En esa lucha velaban ambos su interés, cuando madre sacó la cabeza por la puerta para preguntar:
—¿Esa otra cosa que está en el pellón es tuya, Pepe?
Él contestó que sí y siguió acariciando a Pepito, mientras clavaba la mirada en Dimas.
Yo tenía unas ganas locas de saber qué era «aquella cosa»; pero hasta mi niñez estaba saturada de campo; también yo comprendía que no se debe hablar de lo que más interesa. Fue el propio papá quien llamó a madre para decirle que trajera «aquello». Yo la vi asomarse de nuevo a la puerta, con los ojos agudos de astucia, pero padre insistió y no hubo más remedio que hacerlo.
Al retornar madre encontró que papá se había desabotonado el saco y despojado del revólver. Dimas lo tenía en las manos y lo observaba con cuidado. Padre le explicó que se lo había dado Dosilién, cierta vez que estuvo en casa arreglando los trámites para cruzar la Frontera con un contrabando de armas. Eso sucedió en Cabo Haitiano, donde yo recordaba haber visto al feroz cabecilla.
Mamá trajo un bulto negro que padre fue desenvolviendo poco a poco. Al retirar la tela dejó al descubierto un revólver oscuro, grande, que tenía reflejos indecisos a la luz de gas.
—Me ha costado cincuenta pesos —explicó a Dimas, poniéndolo en sus manos y recibiendo el otro.

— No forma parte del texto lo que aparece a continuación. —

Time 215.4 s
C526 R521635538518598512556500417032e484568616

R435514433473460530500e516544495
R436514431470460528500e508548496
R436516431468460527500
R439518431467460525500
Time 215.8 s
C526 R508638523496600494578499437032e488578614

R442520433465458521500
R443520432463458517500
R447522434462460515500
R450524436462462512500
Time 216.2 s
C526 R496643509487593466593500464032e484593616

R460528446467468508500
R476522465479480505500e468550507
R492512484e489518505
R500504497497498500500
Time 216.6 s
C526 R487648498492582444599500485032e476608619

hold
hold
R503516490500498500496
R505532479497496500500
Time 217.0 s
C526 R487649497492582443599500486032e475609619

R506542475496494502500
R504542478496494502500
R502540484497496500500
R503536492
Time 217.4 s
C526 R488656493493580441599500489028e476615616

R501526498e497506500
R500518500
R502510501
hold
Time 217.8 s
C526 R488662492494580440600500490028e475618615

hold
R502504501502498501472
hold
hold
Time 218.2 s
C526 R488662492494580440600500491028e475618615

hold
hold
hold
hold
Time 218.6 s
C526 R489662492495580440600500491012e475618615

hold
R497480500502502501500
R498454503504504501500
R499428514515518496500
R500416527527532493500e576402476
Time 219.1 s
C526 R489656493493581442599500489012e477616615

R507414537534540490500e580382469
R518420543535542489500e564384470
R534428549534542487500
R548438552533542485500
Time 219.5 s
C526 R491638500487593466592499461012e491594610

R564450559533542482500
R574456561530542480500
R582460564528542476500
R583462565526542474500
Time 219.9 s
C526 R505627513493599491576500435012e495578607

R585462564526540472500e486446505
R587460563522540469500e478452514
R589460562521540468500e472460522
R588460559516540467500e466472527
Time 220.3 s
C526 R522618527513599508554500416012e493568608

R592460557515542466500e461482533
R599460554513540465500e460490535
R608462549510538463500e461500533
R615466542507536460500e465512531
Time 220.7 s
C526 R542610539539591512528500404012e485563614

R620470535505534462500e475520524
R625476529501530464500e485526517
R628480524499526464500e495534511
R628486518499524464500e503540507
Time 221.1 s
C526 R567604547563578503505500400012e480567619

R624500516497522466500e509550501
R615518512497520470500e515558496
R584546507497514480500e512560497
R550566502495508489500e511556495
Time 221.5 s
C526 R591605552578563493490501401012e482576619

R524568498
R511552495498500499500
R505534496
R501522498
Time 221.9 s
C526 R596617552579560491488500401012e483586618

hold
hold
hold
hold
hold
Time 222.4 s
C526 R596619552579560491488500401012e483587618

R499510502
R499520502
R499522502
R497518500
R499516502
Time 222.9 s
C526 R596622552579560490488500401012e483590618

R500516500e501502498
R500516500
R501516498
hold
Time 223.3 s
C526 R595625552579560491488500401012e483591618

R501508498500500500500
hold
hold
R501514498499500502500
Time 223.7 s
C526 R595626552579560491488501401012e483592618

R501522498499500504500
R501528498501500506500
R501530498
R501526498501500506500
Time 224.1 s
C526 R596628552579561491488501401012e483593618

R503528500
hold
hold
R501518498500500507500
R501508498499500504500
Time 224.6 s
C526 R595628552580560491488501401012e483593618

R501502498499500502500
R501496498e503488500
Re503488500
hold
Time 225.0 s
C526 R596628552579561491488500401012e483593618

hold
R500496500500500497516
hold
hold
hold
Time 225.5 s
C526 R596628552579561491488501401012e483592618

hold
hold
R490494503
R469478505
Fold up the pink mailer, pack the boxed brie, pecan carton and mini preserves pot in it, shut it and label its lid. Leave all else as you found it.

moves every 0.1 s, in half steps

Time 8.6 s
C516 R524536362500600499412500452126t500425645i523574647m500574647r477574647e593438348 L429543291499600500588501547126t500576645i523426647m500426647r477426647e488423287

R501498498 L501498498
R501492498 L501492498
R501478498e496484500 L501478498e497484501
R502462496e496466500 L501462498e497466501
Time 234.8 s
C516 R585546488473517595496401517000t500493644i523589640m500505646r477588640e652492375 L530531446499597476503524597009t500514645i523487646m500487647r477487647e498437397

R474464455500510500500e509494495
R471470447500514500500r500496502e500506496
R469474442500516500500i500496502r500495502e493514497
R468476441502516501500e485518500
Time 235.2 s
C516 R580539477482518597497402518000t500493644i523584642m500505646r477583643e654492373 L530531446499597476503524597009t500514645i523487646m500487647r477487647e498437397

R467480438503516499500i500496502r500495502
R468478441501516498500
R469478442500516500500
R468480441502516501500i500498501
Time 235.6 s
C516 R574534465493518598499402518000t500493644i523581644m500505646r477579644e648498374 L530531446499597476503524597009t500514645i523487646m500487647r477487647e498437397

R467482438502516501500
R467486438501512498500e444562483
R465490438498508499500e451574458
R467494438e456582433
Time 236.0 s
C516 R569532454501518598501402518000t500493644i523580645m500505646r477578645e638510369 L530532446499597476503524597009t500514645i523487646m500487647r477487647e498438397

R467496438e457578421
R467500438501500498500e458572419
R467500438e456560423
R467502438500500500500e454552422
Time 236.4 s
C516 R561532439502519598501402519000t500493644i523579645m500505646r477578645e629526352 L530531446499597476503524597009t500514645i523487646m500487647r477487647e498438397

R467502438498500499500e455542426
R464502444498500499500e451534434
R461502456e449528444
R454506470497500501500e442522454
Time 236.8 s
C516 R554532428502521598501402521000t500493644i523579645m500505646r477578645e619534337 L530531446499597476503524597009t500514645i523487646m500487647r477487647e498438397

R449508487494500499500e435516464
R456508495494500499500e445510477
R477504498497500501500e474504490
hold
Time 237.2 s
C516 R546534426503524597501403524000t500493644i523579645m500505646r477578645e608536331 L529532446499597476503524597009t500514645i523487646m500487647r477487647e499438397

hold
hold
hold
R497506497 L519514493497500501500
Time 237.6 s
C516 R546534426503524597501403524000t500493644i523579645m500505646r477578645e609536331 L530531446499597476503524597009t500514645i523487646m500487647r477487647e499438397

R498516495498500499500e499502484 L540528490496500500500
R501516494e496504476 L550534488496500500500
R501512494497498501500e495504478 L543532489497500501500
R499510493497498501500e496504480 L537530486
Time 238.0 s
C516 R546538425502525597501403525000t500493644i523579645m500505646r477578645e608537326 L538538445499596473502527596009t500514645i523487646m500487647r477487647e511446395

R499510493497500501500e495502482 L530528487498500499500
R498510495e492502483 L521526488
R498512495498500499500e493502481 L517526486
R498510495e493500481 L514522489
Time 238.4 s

Dijo que era de campana y muy seguro; pero Dimas no atendía a sus palabras. Acariciaba el revólver con los diez dedos; metía el ojo por el cañón; tentaba la empuñadura, movía los goznes. Al devolver el arma lamentó más que dijo:
—Uno asina necesito yo, don Pepe.
Papá sonrió, no teniendo que contestar. Mamá no había hablado, aunque no dejaba de observar al viejo Dimas. Una vez que, estuvo afuera, el viejo se acercó a padre y preguntó:
—¿Es verdad que está fea la cosa, don Pepe?
Quemándole con la mirada, le contestó padre:
—Más de lo que usté se cree, amigo.
El viejo se estiró hacia él; papá se remojó los labios con la lengua. Se golpeó las rodillas con las manos, puso a Pepito en mi catre y empezó a contar.
El segundo día le amaneció pasada ya la loma de las Gallinas. Había pernoctado en un bohío y con las luces de la madrugada empezó a cargar. La sabana toda, amplia y pelada, rezumaba azul claridad. El dueño del bohío le indicó el horizonte: a caballo y a pie, pero de tan menudo tamaño que parecían muñecos de cera, se adivinaban unos hombres que manchaban el amanecer.
—Son revolucionarios —dijo el campesino.
—¿Está usté seguro? —preguntó papá mordiéndose los labios.
—Sí —confirmó él—. Monsito Peña tiene todo esto alzado.
Padre tenía entre sus ojos al país entero: conocía bien cada camino y cada dirección.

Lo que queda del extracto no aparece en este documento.